Entertainment Magazine

Mass

Posted on the 28 January 2022 by Sirmac2 @macthemovieguy

Starring: Martha Plimpton, Jason Issacs, Ann Dowd, and Reed Birney

Directed By Fran Kranz

Where I Watched it: Apple (VOD)

English Audio Description Available?: At least, not on this platform.

The Plot: So, I’m not going to tell you what this movie is about. It was something I hadn’t heard of, then Oscar season rolled around, a lot of critics I respect started talking about Mass, and basically all of them decided it’s best to discover this film yourself, and I agree. If you enter with your mind already headed in a direction, it can change the film and its impact. I will say that this is extremely minimalist and is highly conversational, featuring four people inn a room together… talking. And it’s a drama.

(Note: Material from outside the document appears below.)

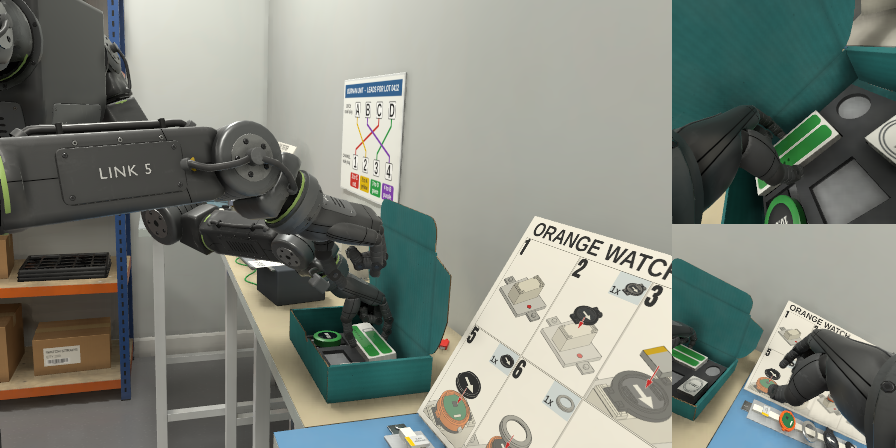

What Works: Fran Kranz wrote this? Wow. The direction is somewhat simplistic, and I’ll get more into that later, but what a screenplay. Oddly, it never feels scripted, and sits just like a real conversation between four people given the circumstances. Of course, that’s a testament to just how incredible these four actors are in each of their roles. Picking one is like a Sophie’s Choice, a rather impossible task that I know Bleeker Street is avoiding by submitting all four main characters in supporting. Of course, last year, Lakeith Stanfield was submitted as lead for Judas and the Black Messiah, and ended up getting nominated in supporting, meaning that neither “Judas” or “The Black Messiah” are leads in a film called Judas and the Black Messiah. So I suppose there is a precedent here for Mass.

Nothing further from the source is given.